I reject the one argument I've heard against it, that the word "posterity" is intended as an amorphous literary convention, and not as a specific attempt to address progeny.
It seems to me that argument would only hold weight IF the authors of the Constitution believed the Republic would quickly fail. If they did not, and truly hoped not, then they would have specifically desired to secure blessings that had substance for the very real posterity who would succeed them and their generation.
Which is even more absurd than the suggestion that the Preamble isn't really "part" of the Constitution (then again, I'm sure it makes total sense to those who think that a baby isn't really "alive" until it can eat and breathe on it's own).
It seems to me that argument would only hold weight IF the authors of the Constitution believed the Republic would quickly fail. If they did not, and truly hoped not, then they would have specifically desired to secure blessings that had substance for the very real posterity who would succeed them and their generation.

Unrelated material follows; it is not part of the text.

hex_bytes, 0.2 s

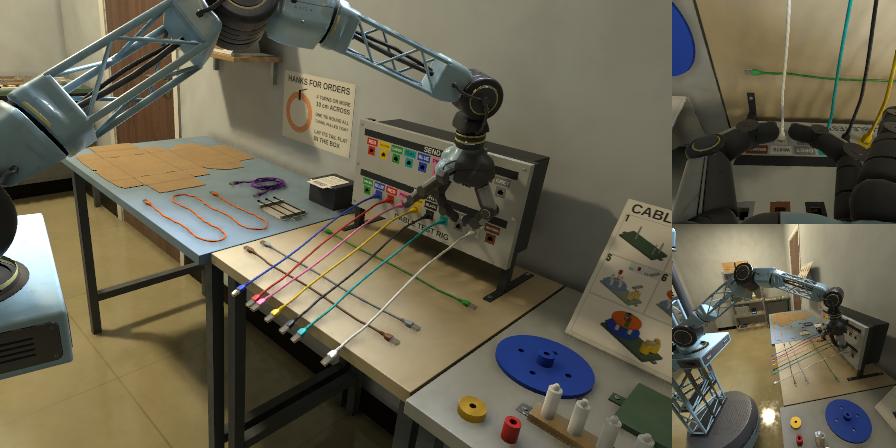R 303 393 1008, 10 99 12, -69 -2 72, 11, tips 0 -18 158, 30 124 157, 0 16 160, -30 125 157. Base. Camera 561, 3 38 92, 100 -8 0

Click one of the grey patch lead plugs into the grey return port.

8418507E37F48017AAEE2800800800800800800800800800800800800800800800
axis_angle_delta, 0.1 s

And this is even more impossible.
The Preamble speaks of a "more perfect Union" and this is a direct reference to the "perpetual Union" referenced in the Articles of Confederation, the Fathers wanted a more perfect AND perpetual Union(this is also the main argument against the thirteen states that signed the Articles being allowed to secede from the Union), not something that would terminate. The Founding Fathers risked so much personally, it is unthinkable that they wouldn't have envisioned the Republic lasting in perpetuity.